Thank you to every person who has shared their story with us.
These stories contain descriptions of sexism, sexual harassment, and sexual violence.
All Stories — Page 1 of 14
As an FY1 I had an undiagnosed medical condition which prevented me from starting work. The Consultant looking after my care was excellent medically and seemed to take a really kind interest in me. He helped me get through occupational health and into work and he also helped with a transfer application on health grounds. He also offered placements with him for learning purposes which I thought was really kind. He started to email more and change the conversation to personal things. I was initially so grateful that he had helped me that I tried to ignore the discomfort of this. I felt I had encouraged this somehow by being friendly and appreciative. It ended up that after an appointment after declining drinks out, he trapped me in his office and it felt like I was there for hours while other patients waited. He wanted my number, which I couldn’t escape from giving and he texted me repeatedly afterwards. I managed to leave after a Nurse came in to say his patients for the afternoon were leaving because he had kept them waiting so long. I was so grateful that she came in as I was terrified and couldn’t get to the door. I didn’t go back for more medical treatment after that and asked my GP to look after my care instead. Her response to me was that this was common for him and he had left his wife for his previous House Officer so I was just the latest. This did get escalated by the Education team and I had to speak with the Dean who interrogated me on whether I had slept with him and just regretted it and whether I had worn my engagement ring to appointments. It was horrible being a witness, I was threatened by the Foundation team, singled out by the hospital Medical Director to explain why I was doing this and I had my own reputation investigated clumsily by HR. It was an awful process as an FY1 to go through with no support and victim blaming at every level, which I now see clearly, but at the time I was so vulnerable and felt huge guilt and shame.
The words “she needs a sh*g” said about me in front of everyone after a professional disagreement with a more senior male nurse, even worse it was said in front of other senior nursing staff who all put their heads down. Biggest regret of my life not reporting it, I was newly qualified at the time. I still think about it filled with anger.

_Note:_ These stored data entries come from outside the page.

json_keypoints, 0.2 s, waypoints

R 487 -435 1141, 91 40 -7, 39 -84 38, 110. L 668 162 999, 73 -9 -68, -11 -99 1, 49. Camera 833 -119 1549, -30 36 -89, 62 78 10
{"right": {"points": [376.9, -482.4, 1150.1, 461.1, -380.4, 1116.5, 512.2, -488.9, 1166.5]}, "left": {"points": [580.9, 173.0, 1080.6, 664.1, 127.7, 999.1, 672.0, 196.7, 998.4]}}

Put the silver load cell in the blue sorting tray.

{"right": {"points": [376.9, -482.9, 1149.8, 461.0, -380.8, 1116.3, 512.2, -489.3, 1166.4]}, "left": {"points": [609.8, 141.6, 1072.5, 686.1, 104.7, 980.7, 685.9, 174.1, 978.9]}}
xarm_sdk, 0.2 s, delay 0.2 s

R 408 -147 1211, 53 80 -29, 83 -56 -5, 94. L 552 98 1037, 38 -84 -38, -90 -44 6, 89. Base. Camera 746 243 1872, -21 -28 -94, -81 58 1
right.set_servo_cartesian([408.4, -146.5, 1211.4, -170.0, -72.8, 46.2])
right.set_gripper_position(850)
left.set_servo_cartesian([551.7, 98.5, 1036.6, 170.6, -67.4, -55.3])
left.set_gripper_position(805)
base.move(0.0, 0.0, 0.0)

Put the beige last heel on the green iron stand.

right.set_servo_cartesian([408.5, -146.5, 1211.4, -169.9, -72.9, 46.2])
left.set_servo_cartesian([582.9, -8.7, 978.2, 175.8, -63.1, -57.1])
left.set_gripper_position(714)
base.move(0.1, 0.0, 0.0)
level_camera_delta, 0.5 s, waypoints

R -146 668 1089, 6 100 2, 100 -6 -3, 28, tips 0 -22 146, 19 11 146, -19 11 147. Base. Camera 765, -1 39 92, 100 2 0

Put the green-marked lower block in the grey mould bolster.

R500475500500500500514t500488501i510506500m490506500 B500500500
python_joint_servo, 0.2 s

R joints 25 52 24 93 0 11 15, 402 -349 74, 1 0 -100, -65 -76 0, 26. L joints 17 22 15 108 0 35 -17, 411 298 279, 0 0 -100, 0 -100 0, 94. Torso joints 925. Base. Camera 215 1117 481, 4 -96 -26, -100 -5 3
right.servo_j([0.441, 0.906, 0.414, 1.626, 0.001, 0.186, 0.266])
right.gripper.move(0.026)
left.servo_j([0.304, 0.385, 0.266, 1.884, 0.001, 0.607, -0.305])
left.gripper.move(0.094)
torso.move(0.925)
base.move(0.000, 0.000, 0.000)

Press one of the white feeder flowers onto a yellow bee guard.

I no longer work in this place.
I was working in a department which had a reputation for consultants bullying juniors. Almost all of the consultants were men. They made various comments during the time I worked there including asking how much we (a group of junior female colleagues) weighed, and then guessing our weights, commenting on the Lycra a colleague who cycled to work wore, including saying they’d seen her in the park in her Lycra, and asking us individually when we were going to have children and how we thought we could continue with this career with children. They openly criticised people for working less than full time. Overall it was a toxic, sexist environment, with men who constantly needed to nurse their egos.
The on call cardiology consultant has historically been called the COW in my Trust and the neighbouring one that is linked at board level. After nurses and other members of staff expressed unease about using this term when I was on call ( COW is an offensive term when applied to women rather than men) I tried to get it changed to something more suitable. At the time I was the only female cardiology consultant out of 7 in my Trust and 22 in the sister Trust. I asked my clinical lead to change this but it wasn’t changed. In 2021 I suffered direct discrimination at work and met managers where I also raised the issue of the COW acronym. The freedom to speak up guardian and chief people officer were also aware of my concern that the COW acronym was a clear form of sex discrimination. Partial change was made but the term remained in used daily since then. I have raised the issue again in 2023. This time my concerns seem to have coincided in a leadership role being taken from me. The cardiology GIRFT report uses the COW acronym in it to encourage Trusts to have a weekly rather than daily on call rota and this fact has been used as a reason not to change the COW acronym. The COW acronym remains in place in the sister Trust. EASS and ACAS have confirmed that it causes indirect sex discrimination and its presence in a report does not prevent it from needing to be removed. I’ve not had any apology from the Trust for the discrimination I have been suffering esp since 2021. No comment has been made about the underlying misogyny and sexist attitudes that need to be present within the department in order for the above events to have occurred. This is a clear provable and easily fixed case of sex discrimination that even 2 years after officially raising it with managers isn’t sorted and is ongoing evidence of widespread ingrained male arrogance and misogyny in conjunction with a managerial workforce who seem unable to stand up to them.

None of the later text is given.